A second approach is to react carbonised wood with titanium metal powder in a molten salt mixture of potassium chloride and potassium fluoride at temperatures between 700-1,000°C. Titanium carbide crystals formed on the surface of the carbonised template resulting in high porosity and strength. Potential applications for TiC/C ceramic composite include high temperature resistant exhaust gas filters, catalyst carriers, wastewater treatment and acoustic and heat insulation structures.
Lastly, one can vacuum infiltrate carbonised wood with molten aluminium alloy to fill cell cavities. The resulting fibrous structure is a reverse metal matrix composite with low thermal expansion coefficient and mechanical properties dependent on the wood porosity.
Nano-coatings for wood
Multifunctional nanomaterials are applied to timber by surface coating for applications in buildings.
Anti-fungal and biocidal coatings are based on silver, zinc and copper. Prevention of UV discolouration is achieved with oxides of titanium, zinc, silicon, iron and cerium. Photocatalytic, self-cleaning and depolluting coatings are usually based on titanium and zinc oxides. Oxides of silicon and aluminium together with clays and lime enhance the scratch-resistance of timber as well as providing it with increased hardness and wear resistance.
Further advantages of applying nano-coatings to timber result in improved waterproofing, anti-wetting and anti-staining qualities, enhanced fire-resistance, and deacidification.
Whole log X-ray scanning
Moving from the forest to the sawmill, much has happened in recent years to maximise the quality and yield of sawn timber. Computed tomography (CT) whole log scanning with X-rays has been introduced in many sawmills around the world by Microtec of Bressanone, Italy. CT scanning through 360 degrees produces a 3D reconstruction of the sawn tree trunk to reveal internal defects including knots, pith, splits, resin pockets, embedded bark and decay pockets. The maximum feed speed is up to 180m/min. With reference to the distribution of defects, the system designs an optimum cutting pattern based on maximum value recovery.
Robotic timber construction
In a collaboration between Architecture and Digital Fabrication, ETH Zurich and ROB Technologies AG, Switzerland, robotics has been used to manufacture industrial timber structures using additive digital fabrication techniques. Throughout, the timber components are grasped, manipulated, positioned and fastened robotically. A six-axis overhead gantry robot at ERNR Holzbau AG enables fully automated fabrication of lattice girders. Gripping, positioning, trimming and nailing take place in a maximum workspace of 48m x 6m x 1.9m.
Hybrid timber structures
Timber frame and glulam buildings are well-established as materials of choice for domestic dwellings, industrial premises, sports stadiums and supermarkets. The 21st Century has seen a growth in the construction of spectacular hybrid structures which incorporate timber.

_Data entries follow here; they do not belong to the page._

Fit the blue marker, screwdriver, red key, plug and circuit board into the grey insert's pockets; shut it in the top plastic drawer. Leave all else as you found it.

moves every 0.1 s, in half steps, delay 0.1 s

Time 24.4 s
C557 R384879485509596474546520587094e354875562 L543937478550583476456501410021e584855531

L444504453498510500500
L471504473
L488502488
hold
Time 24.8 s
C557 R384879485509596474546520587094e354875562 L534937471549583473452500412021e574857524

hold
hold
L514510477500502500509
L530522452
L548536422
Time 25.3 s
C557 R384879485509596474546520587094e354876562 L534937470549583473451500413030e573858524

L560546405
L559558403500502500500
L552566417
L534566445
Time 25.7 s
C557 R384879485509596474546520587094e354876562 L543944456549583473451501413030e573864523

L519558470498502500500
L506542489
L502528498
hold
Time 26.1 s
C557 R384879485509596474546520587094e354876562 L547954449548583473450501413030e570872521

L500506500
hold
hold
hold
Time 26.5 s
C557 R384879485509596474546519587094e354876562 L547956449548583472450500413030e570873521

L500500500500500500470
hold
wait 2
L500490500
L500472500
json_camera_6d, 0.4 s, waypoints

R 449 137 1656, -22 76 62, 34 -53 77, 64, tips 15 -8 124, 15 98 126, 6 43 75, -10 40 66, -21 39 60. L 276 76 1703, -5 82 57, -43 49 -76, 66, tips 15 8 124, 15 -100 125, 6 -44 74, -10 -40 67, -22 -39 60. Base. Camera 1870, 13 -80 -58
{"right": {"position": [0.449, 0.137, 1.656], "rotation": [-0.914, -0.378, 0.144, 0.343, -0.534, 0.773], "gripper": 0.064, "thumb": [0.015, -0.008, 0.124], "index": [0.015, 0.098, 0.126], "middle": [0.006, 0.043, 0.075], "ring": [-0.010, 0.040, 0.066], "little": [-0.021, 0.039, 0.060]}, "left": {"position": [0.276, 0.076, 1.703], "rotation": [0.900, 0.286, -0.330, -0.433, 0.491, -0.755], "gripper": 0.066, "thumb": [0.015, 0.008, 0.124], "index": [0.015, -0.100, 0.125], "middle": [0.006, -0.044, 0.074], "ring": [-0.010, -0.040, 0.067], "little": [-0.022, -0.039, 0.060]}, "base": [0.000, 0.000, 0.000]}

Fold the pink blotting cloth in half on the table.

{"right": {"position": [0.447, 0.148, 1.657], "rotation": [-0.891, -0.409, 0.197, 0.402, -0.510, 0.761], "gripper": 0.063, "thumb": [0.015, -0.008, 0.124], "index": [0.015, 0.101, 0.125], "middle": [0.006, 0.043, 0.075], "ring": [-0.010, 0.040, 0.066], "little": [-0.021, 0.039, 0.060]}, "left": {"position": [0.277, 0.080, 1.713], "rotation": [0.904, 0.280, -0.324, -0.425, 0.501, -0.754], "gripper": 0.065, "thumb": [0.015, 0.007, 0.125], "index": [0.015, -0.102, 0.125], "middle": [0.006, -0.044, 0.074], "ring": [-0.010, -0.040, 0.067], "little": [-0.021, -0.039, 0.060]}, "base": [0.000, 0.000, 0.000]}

For example, the Savill Building in Windsor Great Park, UK, is comprised of a double curvature roof connected via steel transfer plates to a steel perimeter tube, connected in turn to tubular steel legs supporting the whole structure. The double layer grid roof is built from long timber larch laths, spliced together from defect-free pieces, and clad with green oak from the Windsor estate.
The Richmond Olympic Oval, Vancouver, Canada, is a hybrid structure with a composite glulam/steel roof mounted on a concrete and steel substructure. The wood/steel arches span 100m with hollow triangular sections that mechanical, electrical and plumbing services pass through. Furthermore, the glulam incorporates spruce-pine-fire wood affected by mountain pine beetle infestation.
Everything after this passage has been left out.